The Prime Minister plans to make a major speech setting out the UK’s role in the world after Brexit and Mr Trump’s win, with trade between “old allies” at its heart.
But Ms May’s efforts suffered a series of blows before she even stood to speak, including Ukip’s Nigel Farage becoming the first British politician to meet President-elect Trump.
Afterwards the Ukip MEP reported how Mr Trump’s team is concerned over previous comments made by Ms May and her ministers about the US leader and he urged her to “mend some fences”.
A leaked memo from the UK’s US ambassador also embarrassingly suggested Mr Trump’s outlandish policies may need to “evolve”.
Last night the President-elect said he would deport up to three million “undocumented immigrants” upon taking office.
After details of Mr Farage’s meeting emerged, A No 10 source told The Independent: “The Government has its own very positive interactions with the President-elect and the US government, and we have it in the appropriate way.
“We had a phone call and they have agreed to meet after that. The embassy out there is fully engaged with his team. [Vice president-elect] Mike Pence’s first call was to Boris Johnson.”
The source added that officials are now working towards the Prime Minister travelling to the States in early 2017.
He went on: “A lot of people have had a lot of opinions about politicians in the past.
“But there has been a democratic election in the US and in the UK we have a Prime Minister who is getting on with the job.”
After the meeting Twitter was awash with pictures showing a beaming Mr Farage standing next to Mr Trump, who gave the Ukip interim leader time despite being yet to fully form his staff.
Mr Farage then took to the airwaves giving an interview in which he ranged across international affairs, at one point apparently telling Nato members to come together and sort out their differences.
He then went on to explain how the British Government could improve relations with the US, saying: “Number 10, the very senior staff members there, were rude about Trump in the campaign and seemed to take a negative view on me being here and meeting the President-elect.

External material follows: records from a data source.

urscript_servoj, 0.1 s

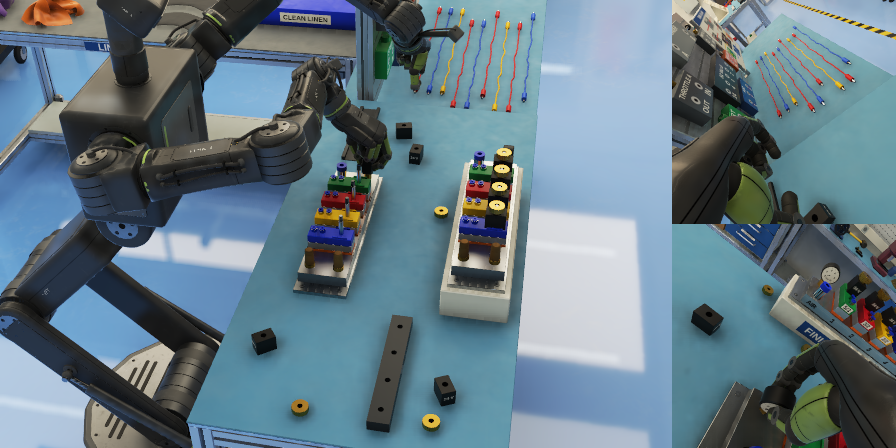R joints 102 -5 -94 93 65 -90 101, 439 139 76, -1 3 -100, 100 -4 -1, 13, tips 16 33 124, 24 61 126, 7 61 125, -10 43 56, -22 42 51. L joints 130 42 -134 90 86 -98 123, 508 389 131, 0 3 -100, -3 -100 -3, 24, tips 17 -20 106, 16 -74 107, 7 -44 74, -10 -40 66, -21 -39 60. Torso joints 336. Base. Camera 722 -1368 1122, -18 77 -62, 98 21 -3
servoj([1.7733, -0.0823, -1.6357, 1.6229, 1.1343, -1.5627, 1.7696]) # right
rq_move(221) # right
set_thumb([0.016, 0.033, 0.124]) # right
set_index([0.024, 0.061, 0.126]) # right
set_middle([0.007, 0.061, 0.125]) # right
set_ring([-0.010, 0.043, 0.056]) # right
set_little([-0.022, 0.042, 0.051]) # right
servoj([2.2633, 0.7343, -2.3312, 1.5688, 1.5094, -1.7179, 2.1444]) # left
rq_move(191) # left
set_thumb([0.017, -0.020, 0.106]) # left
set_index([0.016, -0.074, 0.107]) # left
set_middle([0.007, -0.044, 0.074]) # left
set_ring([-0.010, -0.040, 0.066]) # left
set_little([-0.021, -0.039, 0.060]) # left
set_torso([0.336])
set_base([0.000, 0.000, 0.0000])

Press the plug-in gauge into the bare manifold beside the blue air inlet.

“I would have thought in the national interest they perhaps ought to bury their personal enmity towards me and we ought to have a constructive conversation.”
He offered his services to the British Government adding that it was time for Downing Street to “mend some fences”.

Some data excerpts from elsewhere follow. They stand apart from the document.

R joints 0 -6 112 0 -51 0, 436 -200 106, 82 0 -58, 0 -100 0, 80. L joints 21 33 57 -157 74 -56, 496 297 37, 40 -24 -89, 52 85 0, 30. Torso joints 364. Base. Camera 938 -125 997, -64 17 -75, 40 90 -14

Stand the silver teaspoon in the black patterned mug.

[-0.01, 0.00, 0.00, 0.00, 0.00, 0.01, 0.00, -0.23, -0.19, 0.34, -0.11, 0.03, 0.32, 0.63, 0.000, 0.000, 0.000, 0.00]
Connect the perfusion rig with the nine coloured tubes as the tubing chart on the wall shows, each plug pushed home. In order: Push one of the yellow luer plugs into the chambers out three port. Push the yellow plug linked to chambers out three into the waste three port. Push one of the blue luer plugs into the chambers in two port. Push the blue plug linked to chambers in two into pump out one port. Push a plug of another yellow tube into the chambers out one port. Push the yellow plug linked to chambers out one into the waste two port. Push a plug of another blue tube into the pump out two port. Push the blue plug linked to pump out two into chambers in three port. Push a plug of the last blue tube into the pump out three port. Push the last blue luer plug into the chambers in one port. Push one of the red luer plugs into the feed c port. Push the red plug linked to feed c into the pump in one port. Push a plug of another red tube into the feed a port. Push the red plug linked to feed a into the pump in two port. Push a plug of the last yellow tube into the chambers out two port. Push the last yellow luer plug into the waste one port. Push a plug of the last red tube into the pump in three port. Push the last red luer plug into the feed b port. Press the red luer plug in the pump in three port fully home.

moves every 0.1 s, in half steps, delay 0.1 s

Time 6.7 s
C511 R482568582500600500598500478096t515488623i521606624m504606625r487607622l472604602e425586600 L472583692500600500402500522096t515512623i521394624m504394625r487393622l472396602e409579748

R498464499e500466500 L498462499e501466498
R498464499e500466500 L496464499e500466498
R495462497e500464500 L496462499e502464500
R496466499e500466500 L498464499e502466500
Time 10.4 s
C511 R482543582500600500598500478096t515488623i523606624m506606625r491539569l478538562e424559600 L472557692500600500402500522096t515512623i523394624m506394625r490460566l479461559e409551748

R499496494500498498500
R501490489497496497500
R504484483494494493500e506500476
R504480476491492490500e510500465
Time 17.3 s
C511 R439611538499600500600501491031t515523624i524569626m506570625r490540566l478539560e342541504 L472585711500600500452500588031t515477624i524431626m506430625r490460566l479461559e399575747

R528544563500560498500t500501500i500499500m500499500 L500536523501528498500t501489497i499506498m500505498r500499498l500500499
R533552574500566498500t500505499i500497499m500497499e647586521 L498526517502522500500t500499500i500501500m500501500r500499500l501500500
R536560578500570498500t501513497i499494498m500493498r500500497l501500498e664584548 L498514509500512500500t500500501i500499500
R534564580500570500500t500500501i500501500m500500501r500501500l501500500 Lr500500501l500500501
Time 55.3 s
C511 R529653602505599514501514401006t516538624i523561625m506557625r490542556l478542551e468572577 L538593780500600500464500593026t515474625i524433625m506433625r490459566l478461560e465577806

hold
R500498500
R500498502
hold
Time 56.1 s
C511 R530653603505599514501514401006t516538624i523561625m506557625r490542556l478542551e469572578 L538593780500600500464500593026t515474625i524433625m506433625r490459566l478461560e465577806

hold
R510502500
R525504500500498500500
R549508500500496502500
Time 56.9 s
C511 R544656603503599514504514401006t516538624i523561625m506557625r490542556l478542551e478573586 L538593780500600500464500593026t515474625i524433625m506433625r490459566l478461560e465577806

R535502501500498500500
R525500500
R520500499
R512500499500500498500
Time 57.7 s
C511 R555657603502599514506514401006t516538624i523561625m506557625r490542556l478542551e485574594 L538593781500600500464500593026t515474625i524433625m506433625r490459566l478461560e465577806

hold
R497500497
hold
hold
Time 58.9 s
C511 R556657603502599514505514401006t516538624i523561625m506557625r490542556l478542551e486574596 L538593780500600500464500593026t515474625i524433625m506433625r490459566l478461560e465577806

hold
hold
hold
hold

While No 10 has tried to stamp out the idea that Mr Farage has any role in building bridges with Mr Trump, the Ukip leader did not deny he had conversations with individual Conservative ministers on the matter.

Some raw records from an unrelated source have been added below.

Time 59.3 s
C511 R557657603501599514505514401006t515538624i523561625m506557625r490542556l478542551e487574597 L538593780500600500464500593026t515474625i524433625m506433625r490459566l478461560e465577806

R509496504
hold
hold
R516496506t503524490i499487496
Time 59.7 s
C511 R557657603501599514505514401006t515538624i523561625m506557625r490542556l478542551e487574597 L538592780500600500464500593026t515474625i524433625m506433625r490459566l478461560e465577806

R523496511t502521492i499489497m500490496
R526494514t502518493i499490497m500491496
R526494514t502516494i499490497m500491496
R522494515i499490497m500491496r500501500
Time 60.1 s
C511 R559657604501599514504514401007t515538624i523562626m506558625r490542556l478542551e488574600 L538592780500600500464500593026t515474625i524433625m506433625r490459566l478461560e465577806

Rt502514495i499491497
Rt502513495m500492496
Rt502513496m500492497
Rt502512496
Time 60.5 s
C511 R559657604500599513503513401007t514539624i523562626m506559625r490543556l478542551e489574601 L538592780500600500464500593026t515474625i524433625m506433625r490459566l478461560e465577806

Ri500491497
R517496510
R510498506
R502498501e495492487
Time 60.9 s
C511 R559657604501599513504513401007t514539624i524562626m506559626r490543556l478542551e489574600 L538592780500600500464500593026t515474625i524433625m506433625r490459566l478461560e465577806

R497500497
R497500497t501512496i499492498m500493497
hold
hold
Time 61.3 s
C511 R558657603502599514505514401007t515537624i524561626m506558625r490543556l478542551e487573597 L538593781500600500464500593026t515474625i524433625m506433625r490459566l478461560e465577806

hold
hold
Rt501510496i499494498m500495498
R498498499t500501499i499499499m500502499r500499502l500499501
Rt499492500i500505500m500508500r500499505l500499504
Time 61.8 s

Other top Tory figures were livid at Mr Farage’s performance, with chairman of the Foreign Affairs Select Committee Crispin Blunt branding it “completely implausible” that he act as some unofficial intermediary for the Government.
Former Tory leader Iain Duncan Smith MP added: “Nigel Farage is just trying to get attention. This is an ego trip – not a diplomatic one.”
Downing Street’s discomfort over the Ukip man’s proximity to the President-elect, was compounded by the fact that Ms May and Foreign Secretary Boris Johnson have reneged on their previous criticism of Mr Trump in a bid to woo him since the election.
Lib Dem Leader Tim Farron said Mr Farage’s visit was a black eye, adding: “Theresa May’s government has gone out of its away to be nice to Trump and it gets thrown back in their faces.”
Downing Street also had to deal with the fallout from the memo leaked to The Sunday Times showing US Ambassador Sir Kim Darroch boasting that the UK is best placed to help the new leader “evolve” his policies.
But in her speech, Ms May will seek to regain the initiative, explaining how Brexit and the rise of Mr Trump show the downside of globalisation needs to be tackled.
She will tell a business audience at Mansion House that politicians must respond to changes that have left the world transformed in barely 12 months.
She was to say: “A year ago, few among us would have predicted the events ahead. A clear, determined decision to leave the European Union and forge a bold, new, confident future for ourselves in the world.
“And, of course, a new president-elect in the US who defied the polls and the pundits all the way up to election day itself.
“Change is in the air. And when people demand change, it is the job of politicians to respond.”
In a key section on how the UK can be made stronger post-Brexit, she will then say: “As we leave the European Union, we will also use the strength and size of our economy to lead the way in getting out into the world and doing new business with old allies and new partners alike.”